I've been buying my vegetables regularly from Gorakh for the past year ... Ever since I got to know he's from a village near Varanasi. That's our common ground and reason for bonding. Its from him that I got a new perspective about life in mumbai ...
"Saab, barah saal se mumbai me hoon. Aaya kyonki gaon ke kheti me paisa nahin banta hai. Abhi gharwaali kheti dekhti hai aur mai yahaan se kuch paise bhej deta hoon. Toh guzaara chal jaata hai."
Gorakh sells average of 1500 bucks of vegetables a day with a margin of about 10% ie 150 bucks a day and 4500 a month.
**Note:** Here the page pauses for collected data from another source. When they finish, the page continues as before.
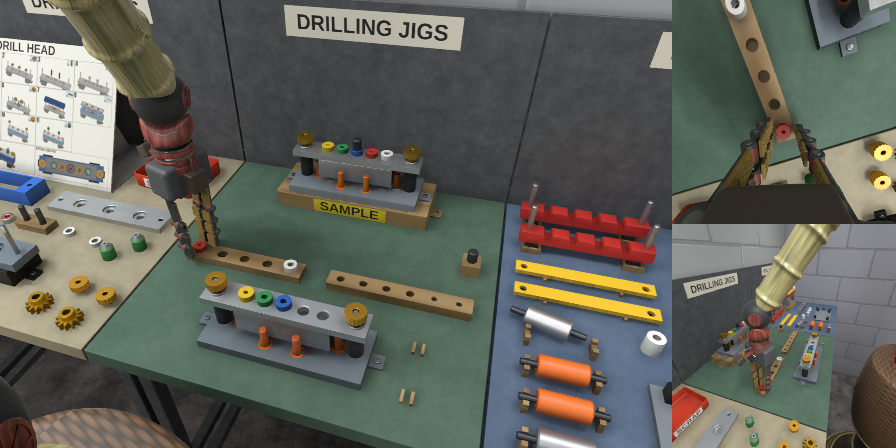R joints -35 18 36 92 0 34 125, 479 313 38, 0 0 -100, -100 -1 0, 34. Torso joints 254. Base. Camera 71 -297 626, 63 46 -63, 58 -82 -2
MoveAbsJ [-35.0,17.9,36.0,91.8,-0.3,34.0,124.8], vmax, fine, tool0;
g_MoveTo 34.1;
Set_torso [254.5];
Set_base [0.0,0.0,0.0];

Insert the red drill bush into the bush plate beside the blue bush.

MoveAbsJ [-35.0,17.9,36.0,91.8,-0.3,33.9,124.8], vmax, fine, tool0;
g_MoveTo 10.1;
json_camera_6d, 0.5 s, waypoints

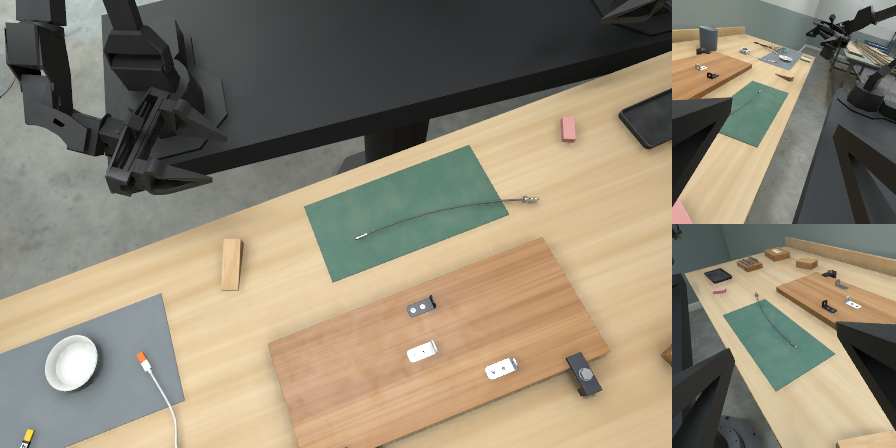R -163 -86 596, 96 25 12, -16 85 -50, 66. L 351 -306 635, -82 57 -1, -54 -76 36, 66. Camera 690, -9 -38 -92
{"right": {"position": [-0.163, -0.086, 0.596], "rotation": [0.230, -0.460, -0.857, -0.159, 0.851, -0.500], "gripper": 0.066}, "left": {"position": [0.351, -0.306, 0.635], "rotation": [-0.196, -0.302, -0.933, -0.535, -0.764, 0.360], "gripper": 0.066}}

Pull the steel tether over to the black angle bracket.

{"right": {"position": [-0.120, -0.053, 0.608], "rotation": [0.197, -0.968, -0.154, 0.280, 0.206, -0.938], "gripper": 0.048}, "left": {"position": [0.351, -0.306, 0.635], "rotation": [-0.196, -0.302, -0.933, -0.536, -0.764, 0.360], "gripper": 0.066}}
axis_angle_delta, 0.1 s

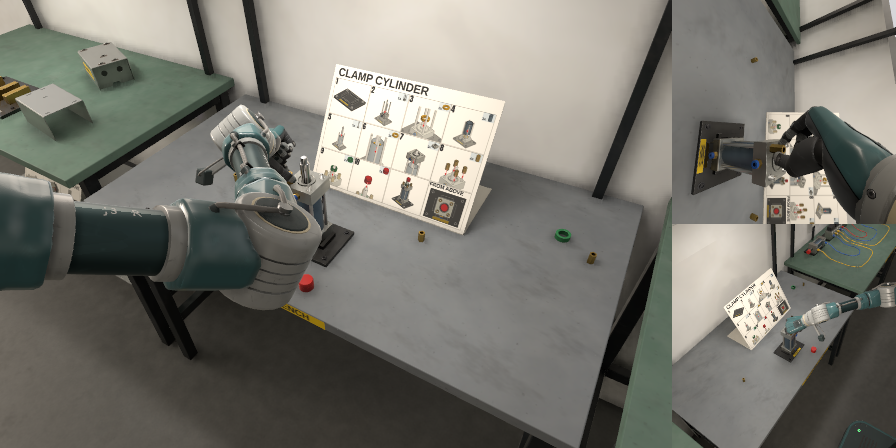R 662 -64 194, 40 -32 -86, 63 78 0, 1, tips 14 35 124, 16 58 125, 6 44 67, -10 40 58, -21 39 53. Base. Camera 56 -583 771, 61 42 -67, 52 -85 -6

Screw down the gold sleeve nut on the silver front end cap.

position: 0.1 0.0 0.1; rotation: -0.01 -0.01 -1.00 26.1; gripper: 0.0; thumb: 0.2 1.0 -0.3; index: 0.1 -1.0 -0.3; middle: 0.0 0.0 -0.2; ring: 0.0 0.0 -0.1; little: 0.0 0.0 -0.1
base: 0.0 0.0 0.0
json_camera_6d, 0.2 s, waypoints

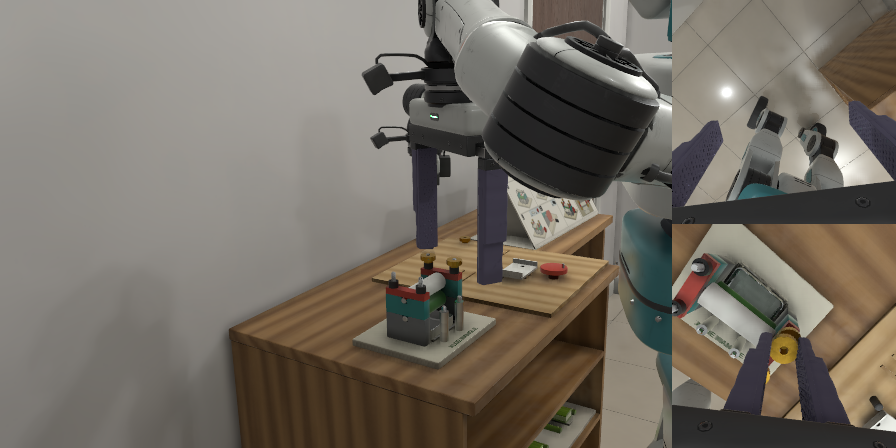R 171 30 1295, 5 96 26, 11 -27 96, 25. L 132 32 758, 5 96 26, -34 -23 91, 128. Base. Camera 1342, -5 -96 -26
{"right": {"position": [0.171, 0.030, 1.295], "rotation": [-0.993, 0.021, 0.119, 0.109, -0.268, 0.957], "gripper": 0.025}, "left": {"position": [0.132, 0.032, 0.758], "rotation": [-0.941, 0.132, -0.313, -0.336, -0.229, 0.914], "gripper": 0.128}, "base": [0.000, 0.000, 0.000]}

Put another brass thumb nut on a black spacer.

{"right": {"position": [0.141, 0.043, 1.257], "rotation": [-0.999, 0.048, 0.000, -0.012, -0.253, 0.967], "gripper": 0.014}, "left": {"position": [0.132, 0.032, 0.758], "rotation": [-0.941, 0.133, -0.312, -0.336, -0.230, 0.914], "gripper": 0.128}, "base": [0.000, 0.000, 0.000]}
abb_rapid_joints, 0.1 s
He sends as much money as possible to his family back home and visits his family once a year. Is the money worth living away from his family for years ... I probe further ...
Bare subsistence ( if the monsoon is good ) is what his village farm allows which is just not enough to pay back the loans piled on by his family over the years. Thats what keeps him in Mumbai ... an effort to repay loans taken from the local moneylenders at ridiculous rates of interest. Its a vicious circle as the interest on the loans exceed the principal originally borrowed.
Brings to mind the cases of farmer suicides across rural India. Gorakh's biggest fear is that he will be evicted out of Mumbai when the local political parties call for periodic eviction of "North Indians".
Life in Mumbai to Gorakh is a ray of hope ... a reason to live.